***
Kendari, 2006
"Kontu kowuna tolu ghonu..."
Malam itu Sari tidak sengaja mendengar sebuah senandung lirih ibunya. Ibu bersenandung dalam bahasa daerah, gumam Sari dalam hati. Ia merasa penasaran dengan nyanyian yang disenandungkan berulang-ulang oleh ibunya itu. Dilangkahkannya kakinya menuju kamar orang tuanya sambil mengetuk pintu perlahan.
"Kontu kowuna tolu ghonu..."
 "Lagu apa itu, Bu?" Tanya Sari dengan suara pelan sambil tersenyum pada ibunya.
"Oh, itu lagu Kontu Kowuna, lagu dalam bahasa daerah kita yang artinya Batu Berbunga", jawab ibunya sambil ditatapnya mata anak semata-wayangnya itu.
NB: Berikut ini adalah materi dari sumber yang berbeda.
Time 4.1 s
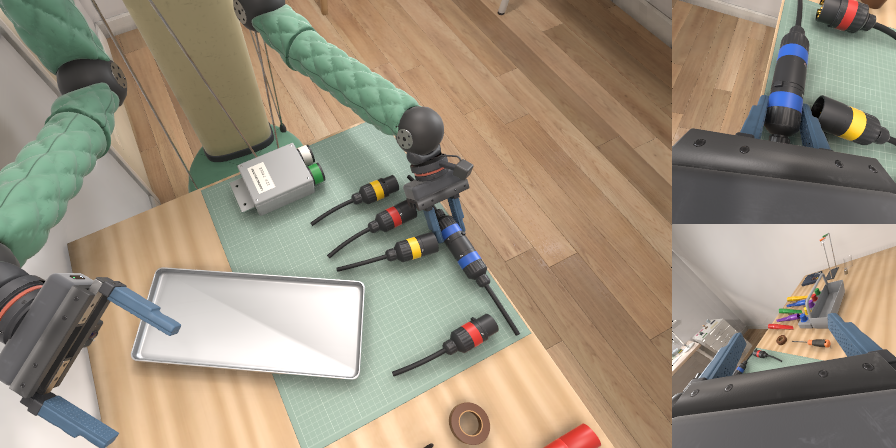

Kapan-kapan Ibu ingin bercerita padamu tentang Kontu Kowuna itu.
Besoknya Dina akhirnya menepatinya janjinya pada anaknya itu. Dan setelah Sari mendengar cerita ibunya yang saat itu ibunya baru berumur dua belas tahun tapi telah berpetualang serta menemukan sesuatu yang dulunya hanya dikenal sebagai legenda di masyarakat Muna serta diragukan keberadaannya, yakni legenda Batu Berbunga, ia kini juga penasaran ingin melihat yang namanya Batu Berbunga itu apakah nyata adanya seperti yang pernah disaksikan oleh ibunya dulu meski rentang waktu saat itu dan kini telah 46 tahun lamanya.
Dan hari yang telah ditunggu-tunggu oleh Sari pun akhirnya tiba. Ia dan ibunya telah siap berada di atas perahu jet yang akan membawa mereka menuju ke pulau Muna yang akan menempuh waktu dua jam dari Kendari untuk mencari tahu sisa-sisa peninggalan dan legenda tentang Batu Berbunga itu.
"Jadi bunga-bunga dalam cerita Ibu berjatuhan dari lipatan baju kaos saat Ibu dan teman-teman Ibu berlari karena mendengar suara-suara tembakan itu?" Tanya Sari yang masih penasaran dengan cerita ibunya.
"Hmm...Ibu tidak tahu persis, Nak. Tapi menurut firasat Ibu, suara tembakan-tembakan itu sesungguhnya berasal dari bunga-bunga itu. Setiap kali bunga-bunga itu meletus, terdengar seperti suara tembakan senapan di kejauhan..." jawab ibunya pelan tapi pasti.